By OSCAR PERRI
Six walls around Alice Springs are currently being transformed into large scale public art by 13 local and interstate artists this week, as part of this year’s Alice Springs Street Art Festival.
The Festival is funded by the NT Government and organised by Red Hot Arts (RHA), who also commissioned the artists and chose the locations. After cancelling last year, due to COVID19, RHA General Manager Jeanette Shepherd says it’s good to follow up 2019’s inaugural festival and continue to turn the streets into an open air gallery.
As more works are added, she says the murals can become another attraction to draw people to Alice Springs.
“Ideally we want tourists to be able to stay and really enjoy the town, and a part of that is having attractions for them to go and see.
“Alice Springs already draws a lot of artists, but I think when they see arts being supported like this, it’s definitely more appealing for them to come to.”
It wasn’t easy for Melbourne artist “Kaff-eine” to get here for the festival, having to fly through Newcastle, Brisbane and Darwin to finally touch down in Alice.

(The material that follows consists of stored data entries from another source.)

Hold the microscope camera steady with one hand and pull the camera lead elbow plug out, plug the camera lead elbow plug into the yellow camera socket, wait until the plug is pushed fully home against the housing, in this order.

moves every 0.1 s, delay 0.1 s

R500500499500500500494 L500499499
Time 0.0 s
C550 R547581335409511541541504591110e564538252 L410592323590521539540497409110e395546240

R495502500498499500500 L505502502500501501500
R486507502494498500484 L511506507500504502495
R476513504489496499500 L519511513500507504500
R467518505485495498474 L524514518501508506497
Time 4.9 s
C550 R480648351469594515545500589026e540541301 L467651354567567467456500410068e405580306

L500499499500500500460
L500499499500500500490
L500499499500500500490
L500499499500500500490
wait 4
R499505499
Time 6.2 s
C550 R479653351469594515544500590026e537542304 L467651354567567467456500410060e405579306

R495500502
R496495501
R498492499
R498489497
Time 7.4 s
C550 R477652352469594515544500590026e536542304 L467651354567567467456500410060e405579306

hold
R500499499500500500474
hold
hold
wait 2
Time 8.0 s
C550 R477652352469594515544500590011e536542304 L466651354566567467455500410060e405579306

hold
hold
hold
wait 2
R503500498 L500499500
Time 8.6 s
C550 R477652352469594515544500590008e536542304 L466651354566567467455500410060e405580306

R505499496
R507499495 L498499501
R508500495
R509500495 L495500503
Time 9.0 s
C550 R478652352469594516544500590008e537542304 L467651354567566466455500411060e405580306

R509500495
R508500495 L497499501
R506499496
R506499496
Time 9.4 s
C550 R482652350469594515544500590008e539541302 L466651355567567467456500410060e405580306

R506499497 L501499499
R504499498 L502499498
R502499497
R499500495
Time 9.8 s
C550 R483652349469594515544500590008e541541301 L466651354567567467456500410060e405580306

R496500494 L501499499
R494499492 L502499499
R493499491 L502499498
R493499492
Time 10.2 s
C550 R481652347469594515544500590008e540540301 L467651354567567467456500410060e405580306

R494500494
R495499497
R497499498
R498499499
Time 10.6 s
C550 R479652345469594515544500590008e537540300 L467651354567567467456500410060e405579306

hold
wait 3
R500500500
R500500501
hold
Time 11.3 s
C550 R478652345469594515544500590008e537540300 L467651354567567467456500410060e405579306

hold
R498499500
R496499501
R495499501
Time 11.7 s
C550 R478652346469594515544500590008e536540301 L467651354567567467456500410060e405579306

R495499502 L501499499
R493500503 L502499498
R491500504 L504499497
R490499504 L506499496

Working as a full time artist for over a decade now, she has painted works in America, France, Germany, and the Philippines, as well as one of the enormous works in the highly regarded Yarriambiack Shire’s Silo Art Trail in rural Western Victoria.
Her work, out the front of the House of Talhulah cafe on Hartley Street, features two figures on horseback, one with a heeler, and both appearing laid back and comfortable, with Akubras shadowing their eyes.
They are in red, blue and cream spray and acrylic paint, reflecting the colours of the soil, sky and trees of Central Australia.
“It started of as a bit of an homage to indentured labourers, indigenous Australians being forced to work as stockmen and women, essentially slavery, which the community then turned around to being their own culture.”
Place has a big impact on her art, particularly when away from home.
“Especially a place with a 60,000 year old history like here. I come in and paint and then I go away again, so it’s got to have meaning and to be owned by the folks who live here and work here, otherwise what’s the point?”
Kaff-eine says that working in the outside world draws her away from the design she may have originally planned, recognising and reflecting the social, political and natural environment surrounding the work. She says it is Important to have a voice and a message, “otherwise why are you painting?”
This freedom of expression, though, has its limits for artists commissioned by the festival.
Designs need approval from RHA, the property owner, and NT Government owned NT Major Events Company. RHA confirmed that some artists had to change their designs as a result of “feedback” from business owners and funding bodies.
Tagging, a less publicly celebrated aspect of street art, is integral to any street art scene According to Kaff-eine, “whether people like it or not.”
She says it’s how artists learn the basic skills and theories of graffiti, a necessary part of growing a street art scene that produces high quality pieces like the ones that the festival has commissioned.
“You don’t get one without the other, it’s all part of the same culture.
“Most of the artists that I know, if they don’t do it now then they definitely used to, it’s where everything comes from.”
“Just paint,” is Kaff-eine’s advice for aspiring street artists.
“Practice somewhere not in public first, everyone sucks at the start, follow artists you admire and watch what they do, especially when they’re at work, not just looking at the finished piece.
“If you love what you’re doing and you’ve got something strong to say then others will feel the same.”
Once the piece is finished, she is going to be spending the next week working with artists from Many Hands Art Centre on a mural on Leichhardt Terrace.
Already acclaimed for what they do, Kaff-eine’s focus will be to help with translating their work to scale and using spray paint instead of their habitual watercolour and brushes.